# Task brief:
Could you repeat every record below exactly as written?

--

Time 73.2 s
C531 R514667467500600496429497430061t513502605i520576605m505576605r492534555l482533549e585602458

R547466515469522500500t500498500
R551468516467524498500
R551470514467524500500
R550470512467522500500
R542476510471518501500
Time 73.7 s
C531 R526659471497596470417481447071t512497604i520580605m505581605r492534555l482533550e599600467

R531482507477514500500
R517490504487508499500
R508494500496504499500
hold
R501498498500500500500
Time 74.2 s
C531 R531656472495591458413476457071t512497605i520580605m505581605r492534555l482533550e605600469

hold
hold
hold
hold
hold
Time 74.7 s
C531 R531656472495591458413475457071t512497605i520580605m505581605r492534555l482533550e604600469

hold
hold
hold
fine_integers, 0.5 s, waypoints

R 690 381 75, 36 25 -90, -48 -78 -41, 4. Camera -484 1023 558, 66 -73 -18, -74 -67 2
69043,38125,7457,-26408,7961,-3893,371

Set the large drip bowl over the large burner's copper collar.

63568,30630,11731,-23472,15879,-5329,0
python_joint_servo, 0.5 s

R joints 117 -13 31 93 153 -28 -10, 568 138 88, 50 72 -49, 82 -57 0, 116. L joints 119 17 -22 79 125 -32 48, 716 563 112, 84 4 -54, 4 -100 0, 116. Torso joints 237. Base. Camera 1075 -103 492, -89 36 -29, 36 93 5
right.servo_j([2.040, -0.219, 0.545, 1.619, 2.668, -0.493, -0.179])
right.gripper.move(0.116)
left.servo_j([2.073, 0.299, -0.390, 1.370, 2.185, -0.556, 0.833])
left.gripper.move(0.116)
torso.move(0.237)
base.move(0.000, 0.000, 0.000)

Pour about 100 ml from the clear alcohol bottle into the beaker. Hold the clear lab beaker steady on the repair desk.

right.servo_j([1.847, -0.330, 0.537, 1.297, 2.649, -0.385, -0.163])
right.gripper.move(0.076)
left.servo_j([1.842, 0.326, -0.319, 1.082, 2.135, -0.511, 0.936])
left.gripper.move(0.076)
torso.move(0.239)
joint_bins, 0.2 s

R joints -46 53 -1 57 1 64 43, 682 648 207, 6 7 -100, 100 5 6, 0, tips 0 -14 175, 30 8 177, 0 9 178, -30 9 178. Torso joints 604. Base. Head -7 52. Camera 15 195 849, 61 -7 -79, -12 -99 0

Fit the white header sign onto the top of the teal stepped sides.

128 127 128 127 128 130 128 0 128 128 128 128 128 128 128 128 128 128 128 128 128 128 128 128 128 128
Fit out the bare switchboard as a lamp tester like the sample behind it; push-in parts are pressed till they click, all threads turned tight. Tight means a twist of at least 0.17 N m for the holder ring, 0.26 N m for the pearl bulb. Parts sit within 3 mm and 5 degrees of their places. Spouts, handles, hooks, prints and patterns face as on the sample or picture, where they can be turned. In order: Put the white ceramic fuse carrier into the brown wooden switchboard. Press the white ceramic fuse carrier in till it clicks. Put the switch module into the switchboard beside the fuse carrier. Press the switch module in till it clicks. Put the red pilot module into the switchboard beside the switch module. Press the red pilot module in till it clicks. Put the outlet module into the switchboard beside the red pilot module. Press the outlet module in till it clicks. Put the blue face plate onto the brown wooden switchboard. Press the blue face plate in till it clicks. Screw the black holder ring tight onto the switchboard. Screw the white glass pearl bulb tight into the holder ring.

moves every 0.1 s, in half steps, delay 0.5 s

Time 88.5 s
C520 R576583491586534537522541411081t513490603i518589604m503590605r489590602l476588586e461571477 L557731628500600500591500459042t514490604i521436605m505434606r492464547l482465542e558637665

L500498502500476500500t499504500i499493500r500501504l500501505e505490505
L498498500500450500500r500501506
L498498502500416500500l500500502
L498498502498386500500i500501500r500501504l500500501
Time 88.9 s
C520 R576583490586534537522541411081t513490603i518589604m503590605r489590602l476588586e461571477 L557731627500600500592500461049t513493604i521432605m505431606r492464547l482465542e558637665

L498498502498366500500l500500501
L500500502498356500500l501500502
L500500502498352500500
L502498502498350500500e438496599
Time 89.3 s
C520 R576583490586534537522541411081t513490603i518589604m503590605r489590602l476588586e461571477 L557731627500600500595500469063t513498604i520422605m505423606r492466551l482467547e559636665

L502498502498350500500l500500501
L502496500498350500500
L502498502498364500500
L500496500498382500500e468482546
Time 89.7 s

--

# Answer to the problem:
Time 73.2 s
C531 R514667467500600496429497430061t513502605i520576605m505576605r492534555l482533549e585602458

R547466515469522500500t500498500
R551468516467524498500
R551470514467524500500
R550470512467522500500
R542476510471518501500
Time 73.7 s
C531 R526659471497596470417481447071t512497604i520580605m505581605r492534555l482533550e599600467

R531482507477514500500
R517490504487508499500
R508494500496504499500
hold
R501498498500500500500
Time 74.2 s
C531 R531656472495591458413476457071t512497605i520580605m505581605r492534555l482533550e605600469

hold
hold
hold
hold
hold
Time 74.7 s
C531 R531656472495591458413475457071t512497605i520580605m505581605r492534555l482533550e604600469

hold
hold
hold
fine_integers, 0.5 s, waypoints

R 690 381 75, 36 25 -90, -48 -78 -41, 4. Camera -484 1023 558, 66 -73 -18, -74 -67 2
69043,38125,7457,-26408,7961,-3893,371

Set the large drip bowl over the large burner's copper collar.

63568,30630,11731,-23472,15879,-5329,0
python_joint_servo, 0.5 s

R joints 117 -13 31 93 153 -28 -10, 568 138 88, 50 72 -49, 82 -57 0, 116. L joints 119 17 -22 79 125 -32 48, 716 563 112, 84 4 -54, 4 -100 0, 116. Torso joints 237. Base. Camera 1075 -103 492, -89 36 -29, 36 93 5
right.servo_j([2.040, -0.219, 0.545, 1.619, 2.668, -0.493, -0.179])
right.gripper.move(0.116)
left.servo_j([2.073, 0.299, -0.390, 1.370, 2.185, -0.556, 0.833])
left.gripper.move(0.116)
torso.move(0.237)
base.move(0.000, 0.000, 0.000)

Pour about 100 ml from the clear alcohol bottle into the beaker. Hold the clear lab beaker steady on the repair desk.

right.servo_j([1.847, -0.330, 0.537, 1.297, 2.649, -0.385, -0.163])
right.gripper.move(0.076)
left.servo_j([1.842, 0.326, -0.319, 1.082, 2.135, -0.511, 0.936])
left.gripper.move(0.076)
torso.move(0.239)
joint_bins, 0.2 s

R joints -46 53 -1 57 1 64 43, 682 648 207, 6 7 -100, 100 5 6, 0, tips 0 -14 175, 30 8 177, 0 9 178, -30 9 178. Torso joints 604. Base. Head -7 52. Camera 15 195 849, 61 -7 -79, -12 -99 0

Fit the white header sign onto the top of the teal stepped sides.

128 127 128 127 128 130 128 0 128 128 128 128 128 128 128 128 128 128 128 128 128 128 128 128 128 128
Fit out the bare switchboard as a lamp tester like the sample behind it; push-in parts are pressed till they click, all threads turned tight. Tight means a twist of at least 0.17 N m for the holder ring, 0.26 N m for the pearl bulb. Parts sit within 3 mm and 5 degrees of their places. Spouts, handles, hooks, prints and patterns face as on the sample or picture, where they can be turned. In order: Put the white ceramic fuse carrier into the brown wooden switchboard. Press the white ceramic fuse carrier in till it clicks. Put the switch module into the switchboard beside the fuse carrier. Press the switch module in till it clicks. Put the red pilot module into the switchboard beside the switch module. Press the red pilot module in till it clicks. Put the outlet module into the switchboard beside the red pilot module. Press the outlet module in till it clicks. Put the blue face plate onto the brown wooden switchboard. Press the blue face plate in till it clicks. Screw the black holder ring tight onto the switchboard. Screw the white glass pearl bulb tight into the holder ring.

moves every 0.1 s, in half steps, delay 0.5 s

Time 88.5 s
C520 R576583491586534537522541411081t513490603i518589604m503590605r489590602l476588586e461571477 L557731628500600500591500459042t514490604i521436605m505434606r492464547l482465542e558637665

L500498502500476500500t499504500i499493500r500501504l500501505e505490505
L498498500500450500500r500501506
L498498502500416500500l500500502
L498498502498386500500i500501500r500501504l500500501
Time 88.9 s
C520 R576583490586534537522541411081t513490603i518589604m503590605r489590602l476588586e461571477 L557731627500600500592500461049t513493604i521432605m505431606r492464547l482465542e558637665

L498498502498366500500l500500501
L500500502498356500500l501500502
L500500502498352500500
L502498502498350500500e438496599
Time 89.3 s
C520 R576583490586534537522541411081t513490603i518589604m503590605r489590602l476588586e461571477 L557731627500600500595500469063t513498604i520422605m505423606r492466551l482467547e559636665

L502498502498350500500l500500501
L502496500498350500500
L502498502498364500500
L500496500498382500500e468482546
Time 89.7 s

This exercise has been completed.